Утром прибыла казенная карета — так именовалось, а на самом деле обыкновенный крестьянский возок. Тоня решила ехать с Володей. Только что отнятую от груди Лидочку оставляли на попечение бабушки с дедом — везти ребенка в дикую глухомань (таким представлялся неведомый Глазов) казалось чистым безумием.
Быть может, именно в ту ночь, когда брат собирался в ссылку, папеньку била нервная безудержная лихорадка, маменька с уксусной примочкой на лбу силком заставляла себя ходить по дому и помогать Володе с Тоней, когда и флегматик Николка ворочался с боку на бок, а сестры шептались меж собой и лишь малолетний Ванюшка да Лидочка мирно спали, — может быть, именно в эту глухую, долгую и суетливую ночь Андрей Бубнов осознал до конца, какой путь он себе выбирает — нет, уж выбрал — тернистый и гордый путь.
В доме на Первой Борисовской той ночью никто не ложился.
Зато сном праведным дрых Васька Кокоулин, тупо и тяжко хмельной.
Пил Васька хорошо, подробно, просыхать не успевал, такое уж ему выпало счастье — задарма, если прикинуть.
То, что выдавал он людей направо и налево, — даже собственного брата не пощадил — это Ваську нимало не тревожило: тем и жил, что продавал, а продавая, жил. В том и заключалось его существование, паскудное, как ливерная тухлая колбаса под названием «собачья радость».

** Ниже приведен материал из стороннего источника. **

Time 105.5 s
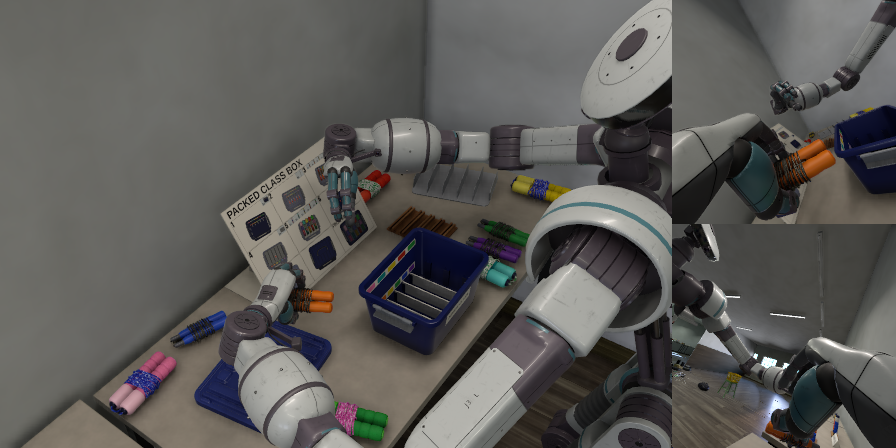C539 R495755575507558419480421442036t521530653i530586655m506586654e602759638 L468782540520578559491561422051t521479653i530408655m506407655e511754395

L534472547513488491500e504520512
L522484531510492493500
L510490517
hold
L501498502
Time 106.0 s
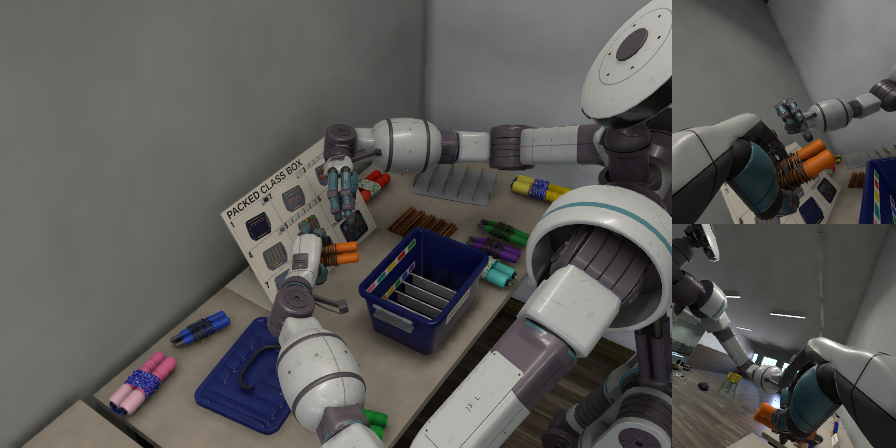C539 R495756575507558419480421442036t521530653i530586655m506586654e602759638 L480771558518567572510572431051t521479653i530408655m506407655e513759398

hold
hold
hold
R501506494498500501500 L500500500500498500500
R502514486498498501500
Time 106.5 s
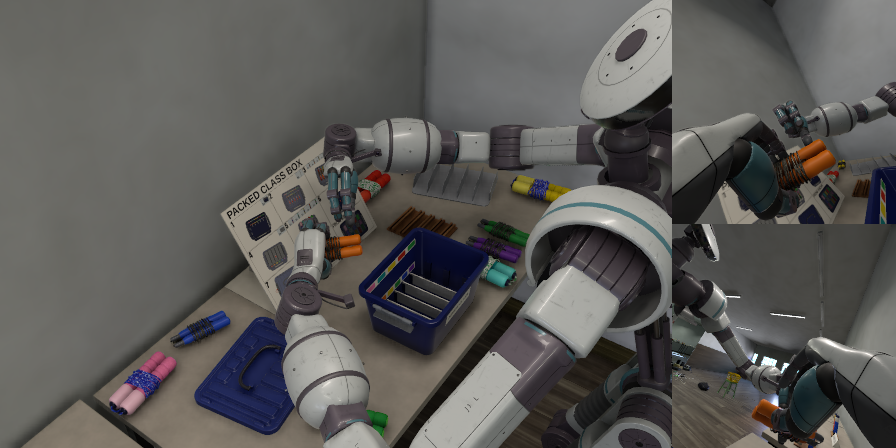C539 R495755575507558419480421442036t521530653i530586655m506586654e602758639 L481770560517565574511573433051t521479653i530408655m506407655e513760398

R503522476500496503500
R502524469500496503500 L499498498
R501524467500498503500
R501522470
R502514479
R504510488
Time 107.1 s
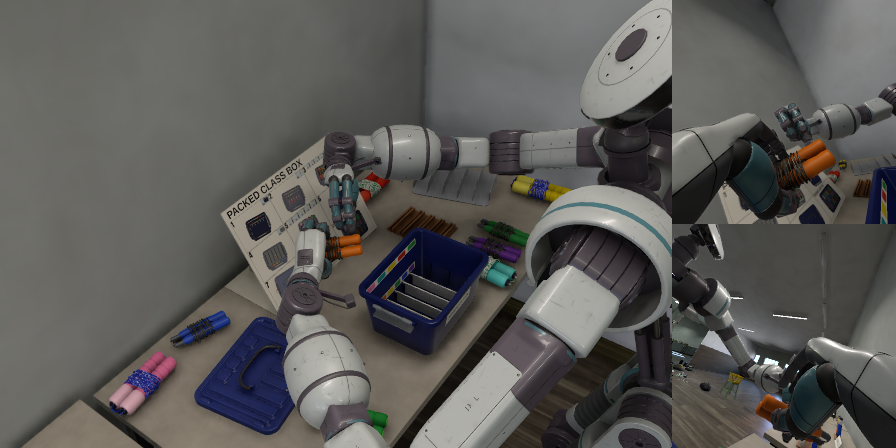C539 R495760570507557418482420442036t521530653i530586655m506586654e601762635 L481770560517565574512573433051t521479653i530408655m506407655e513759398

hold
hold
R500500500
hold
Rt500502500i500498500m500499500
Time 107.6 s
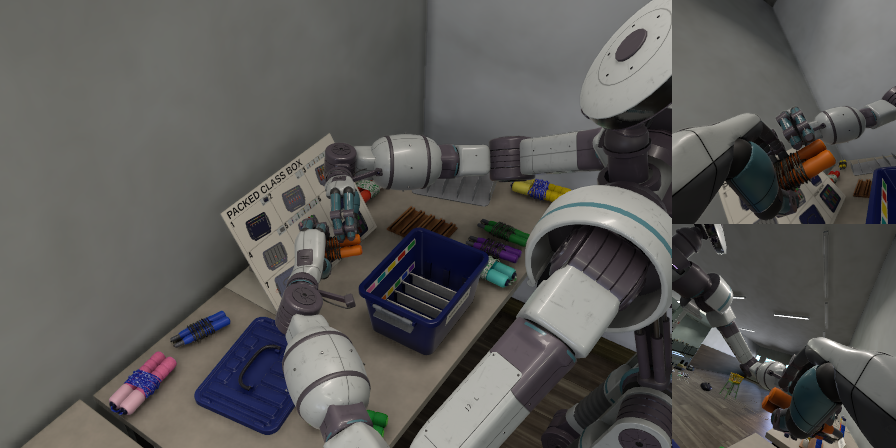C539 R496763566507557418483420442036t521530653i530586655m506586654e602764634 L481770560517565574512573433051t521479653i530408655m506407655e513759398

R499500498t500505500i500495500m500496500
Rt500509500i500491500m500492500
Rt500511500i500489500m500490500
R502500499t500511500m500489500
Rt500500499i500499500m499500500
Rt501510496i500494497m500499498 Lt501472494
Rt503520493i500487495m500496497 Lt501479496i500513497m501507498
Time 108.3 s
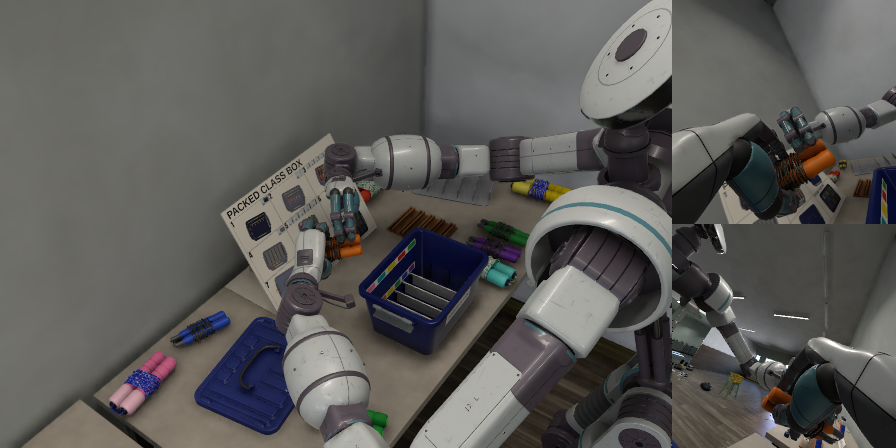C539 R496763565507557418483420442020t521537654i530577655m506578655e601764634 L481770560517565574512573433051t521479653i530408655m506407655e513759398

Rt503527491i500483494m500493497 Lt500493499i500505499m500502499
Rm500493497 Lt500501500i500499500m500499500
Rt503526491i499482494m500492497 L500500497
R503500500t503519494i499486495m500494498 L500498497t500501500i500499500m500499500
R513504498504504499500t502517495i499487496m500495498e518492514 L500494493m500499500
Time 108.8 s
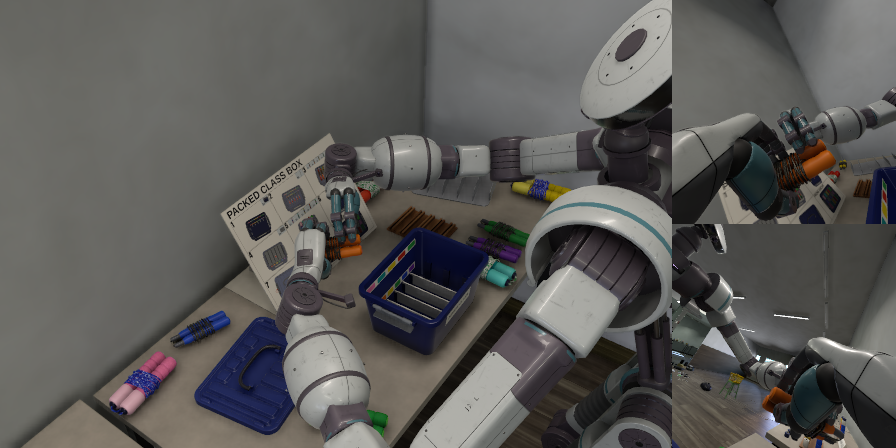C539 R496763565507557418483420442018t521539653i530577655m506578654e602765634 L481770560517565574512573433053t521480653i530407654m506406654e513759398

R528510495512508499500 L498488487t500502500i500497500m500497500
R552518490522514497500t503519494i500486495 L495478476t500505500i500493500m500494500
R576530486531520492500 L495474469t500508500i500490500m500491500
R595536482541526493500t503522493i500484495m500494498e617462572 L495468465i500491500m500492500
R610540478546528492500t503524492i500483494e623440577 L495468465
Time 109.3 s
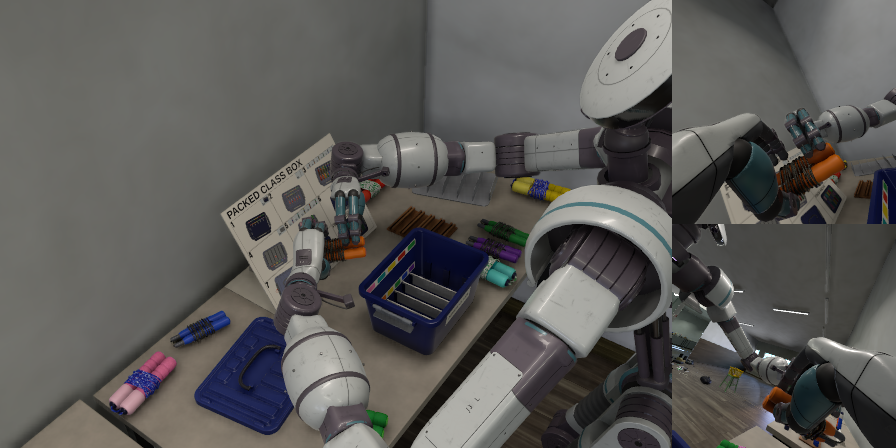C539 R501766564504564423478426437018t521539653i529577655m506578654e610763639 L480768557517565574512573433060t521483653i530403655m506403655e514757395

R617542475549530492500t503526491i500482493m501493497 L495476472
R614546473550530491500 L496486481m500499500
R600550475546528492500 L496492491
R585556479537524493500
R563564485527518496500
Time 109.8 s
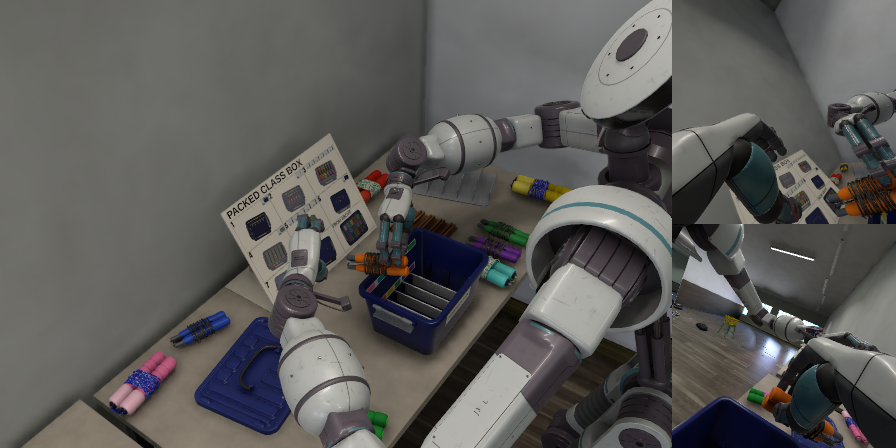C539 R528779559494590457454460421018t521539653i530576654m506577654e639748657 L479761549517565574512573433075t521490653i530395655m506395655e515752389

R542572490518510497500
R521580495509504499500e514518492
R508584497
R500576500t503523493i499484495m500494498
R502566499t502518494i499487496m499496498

В любые времена — и в те, о коих Васька по темноте своей и понятия не имел, во времена древнегреческие, древнеримские, половецкие, татарские, — водились этакие шкуры, как он, испокон веку числили себя верными слугами властей предержащих, бестрепетно принимали мзду и, совестью не давясь, на иудины монеты жрали, пили, обнимали дешевок, — а чего, собственно, им было желать еще.
Верный слуга престола и отечества, господина ротмистра Шлегеля покорный пес Кокоулин Васька дрых, сил набирался к завтрашнему дню.